Memory and desire, stirring/Dull roots with spring rain.”

T.S. Elliott, the Wasteland

Mary Todd Lincoln lost her  mother, three of her children, her husband, and several of her brothers. It’s not surprising that she used outlets like shopping for solace

April Was the Cruelest and Sometimes the Kindest Month for Mary Todd  Lincoln

Mary Todd Lincoln had good reason to appreciate the truth of T.S. Elliot’s  lines, for April had practiced continuous cruelties on her spirit and on her family as well as significant kindnesses. After the Civil War started on April 12, 1861, when the Confederate states fired on Fort Sumter, South  Carolina. Mary Todd Lincoln’s brother and half brothers fought on the Confederate side. Her half brother Samuel Todd was killed at the Battle of Shiloh in 1862, and her half brother Alexander Todd died at Baton Rouge in 1863. Her half sister Emilie Helm’s husband, a Confederate general, was killed at Chickamauga.

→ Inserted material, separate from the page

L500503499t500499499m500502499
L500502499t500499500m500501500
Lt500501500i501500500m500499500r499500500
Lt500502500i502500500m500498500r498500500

By this stage of her life, Mary Lincoln had an intimate acquaintance with  death and grief. She had already lost her mother at age eight, and had left one son, Eddie, buried in Illinois. Her passionate, impetuous nature, prompted her to violently fling grief and its symbols away, seeking to escape its hold on her life.

Breeding Lilacs Out of the Dead Land

February could also be included on Mary Todd Lincoln’s calendar as both a kind  and cruel month. Abraham Lincoln was born on February 12, 1809. In February, 1850, before they came to Washington, D.C., the Lincolns lost their second son, Eddie to a disease resembling consumption. Eddie died on February 1, 1850.

A week after Eddie’s death, Mary and Abraham Lincoln wrote a poem about  Eddie which the Illinois State Journal printed. Although some historians question their authorship, it expresses the Lincoln’s grief at losing their son Eddie. It reads in part:

” ..Farewell Sweet Eddie, We bid thee adieu!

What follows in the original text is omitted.